BIP Index construction

Dimensions. To identify adequate variables, some response variables or known proxies for the state of biodiversity informatics were needed. Predictor variables could then be compared with the proxies if cases could be found, and a general model could be derived to be applicable to the remainder countries.

The chosen proxies were the number of records made available through GBIF's index [8]. GBIF can be regarded as a sample of the world's biodiversity knowledge as represented by PBRs [6]. Four sets of data were available related to hosting and generation of PBRs. These sets represent the 'dimensions' of the BIP Index, related to its ability to predict data generation and data hosting by countries. The four dimensions were:

(a) Number of PBRs occurring in each country (whether published by that same country or by another country), hereinafter DAT, as an indicator of the potential raw biodiversity data produced in that country.

(b) Number of geo-referenced PBRs occurring in each country (whether published by that same country or by another country), hereinafter GRF, as an indicator of the higher quality biodiversity data produced in that country.

(c) Number of PBRs made public by a country (whether occurring in that same country or in another country), hereinafter HOST, as an indicator of the technical hosting capacity of that country.

(d) Number of different taxa, generally at the species level, listed in the PBRs occurring in a country, hereinafter SPCS, as an indicator of the potential raw biodiversity data existing in that country.

The BIP Index is a composite of predictions for these four dimensions based on the predictor variables, tested against these dimensions known from current GBIF participant countries.

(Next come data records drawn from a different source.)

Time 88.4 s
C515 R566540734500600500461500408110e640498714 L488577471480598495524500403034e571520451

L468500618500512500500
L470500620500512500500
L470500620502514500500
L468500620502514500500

DAT and GRF are closely related variables (GRF being a subset of DAT) and in the final BIP Index formulation, these two dimensions are weighted and amalgamated into one, yielding the three-dimensional vector that forms the current version of the BIP Index. Further, SPCS can be combined with the DAT-GRF dimension into the 'data generation' axis, theoretically orthogonal (but not uncorrelated) to the 'data hosting' axis represented by HOST. In theory, a country with rich biodiversity (SPCS) and large biomass-related size (DAT-GRF) should have a higher potential to produce biodiversity data, other parameters being equal.

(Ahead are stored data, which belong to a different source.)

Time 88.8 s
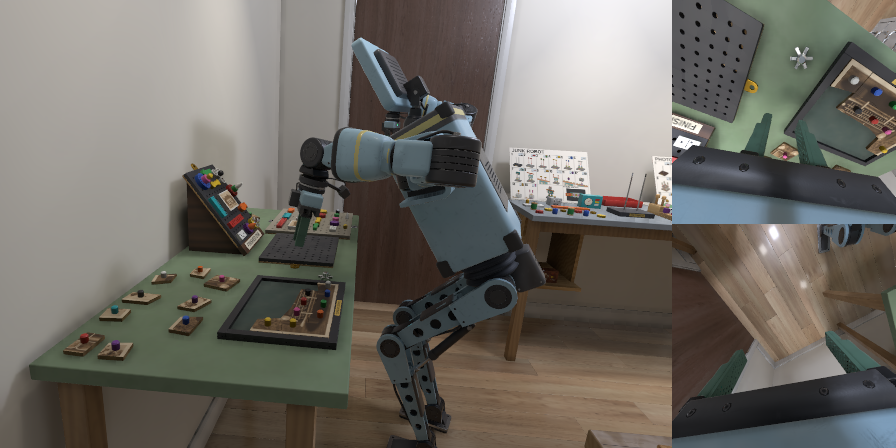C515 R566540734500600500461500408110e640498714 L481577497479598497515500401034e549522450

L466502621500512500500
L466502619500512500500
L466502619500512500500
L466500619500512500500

Predictor variables. The BIP Index attempts to explain the response variables from a relatively small set of meaningful predictor variables. Thus, much of the work in developing the BIP Index was choosing which predictors, from many available, would contribute to the formulation of the BIP Index and which predictors would have little or no predicting power and could be discarded.

The predictor variables could belong to at least three main areas that concur into the BIP Index:

(a) Economic power indicators, which may underlie efforts at directing resources towards research and obtaining data. These can in turn be related to sociological indicators, as well as raw power. Example indicators are: gross domestic product (GDP), purchasing power parity (PPP), per-capita income (PCI) and economic models; geographical indicators such as size and exclusive economic zone (EEZ); social indicators such as population, percentage literacy, percentage employment and Gini coefficient.

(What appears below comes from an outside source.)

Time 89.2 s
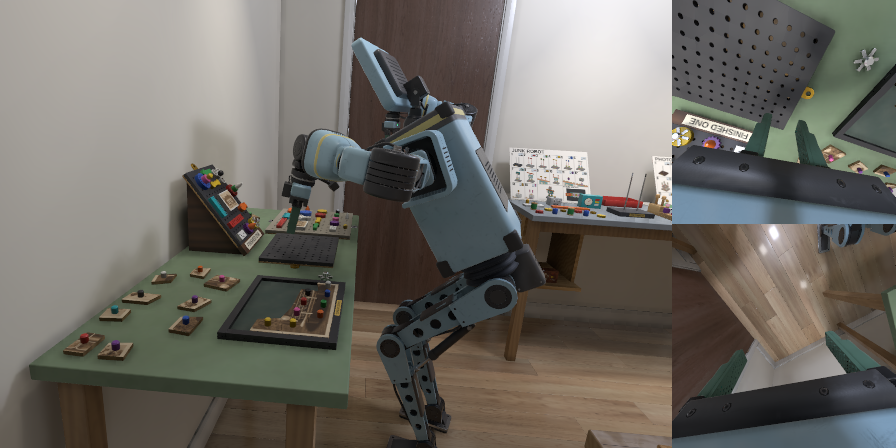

(b) Data potential indicators. Biodiversity richness, as measured through appropriate proxies that may result in data: higher biodiversity or larger relative natural areas might mean more potential data. Conversely, reduced biodiversity through soil use may reduce data expectation. Example parameters are: species richness and diversity, hotspots, ecological footprint, number of endemic species and number of collections.

(c) Informatics capacity. The data availability can be enhanced by power, but the databasing and sharing depends on information technology capacity. Example indicators are: digital opportunity index (DOI), educational level and bandwidth per capita.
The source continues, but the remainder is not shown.